A large part of the process of having greater awareness and interrogation of long-held ideas involved the adoption of a dialogical rather than a monological orientation toward Indigenous schooling policies and practices. In the later twentieth century, ministers of education and department of education officials were less inclined to determine curricula for Indigenous pupils unilaterally and to make education policy decrees without undertaking something approximating “consultation” with the parties affected. This bilateral approach of course made for more time-consuming and, arguably, more intense discussions and debates over Indigenous schooling matters.
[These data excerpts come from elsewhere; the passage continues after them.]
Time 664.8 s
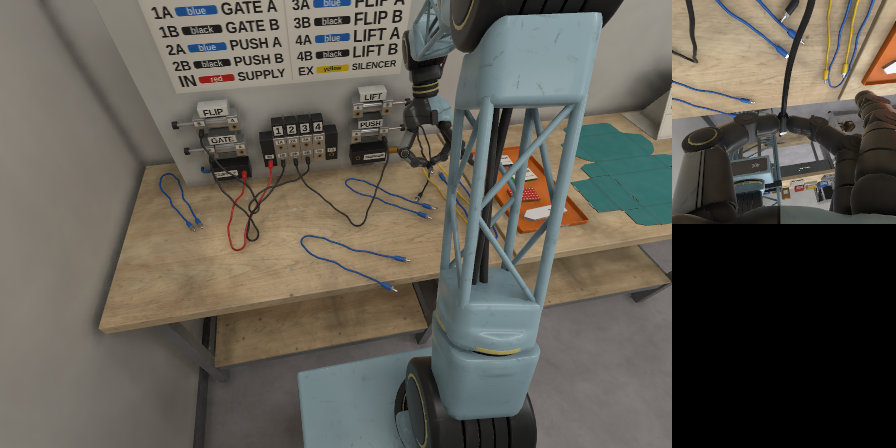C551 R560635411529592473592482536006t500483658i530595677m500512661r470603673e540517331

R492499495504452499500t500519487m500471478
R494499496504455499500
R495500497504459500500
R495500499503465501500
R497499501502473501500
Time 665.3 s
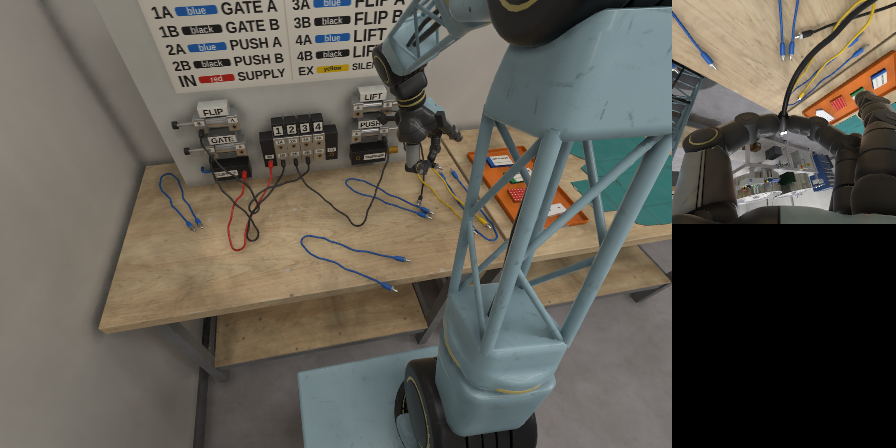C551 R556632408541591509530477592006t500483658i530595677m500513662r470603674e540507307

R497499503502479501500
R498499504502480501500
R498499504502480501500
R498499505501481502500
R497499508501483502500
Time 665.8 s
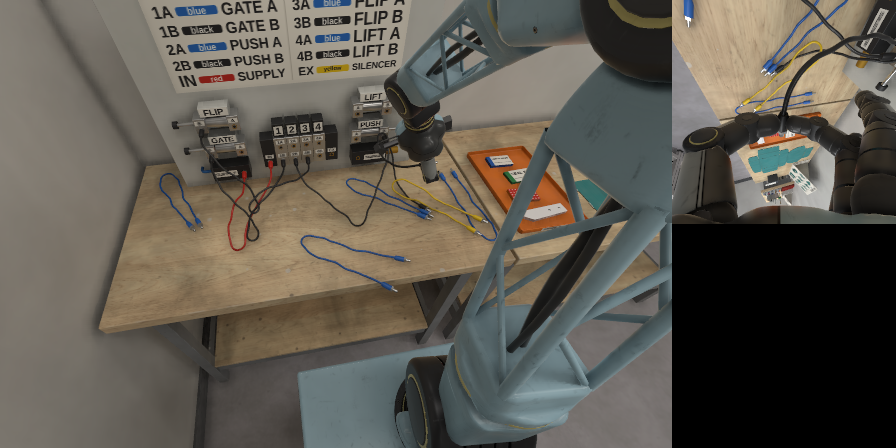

An alternative strategy, however, would have involved persisting with the status quo and ignoring the reality that wider input into curriculum decision, indeed, into the work undertaken within schools and the schooling process itself, was being sought by the public more actively. There is firm evidence to conclude that a strategy of status quo preservation had become more unpalatable and less acceptable politically and publicly by the late 1980s in particular. Indigenous people sought more formal recognition of their cultures, philosophy of living, and their languages in schools than had been the case previously. No longer were they prepared to tolerate a situation not of their own making, in which “assimilation ultimately means absorption and that means extinction” (Horne 1964, p. 116).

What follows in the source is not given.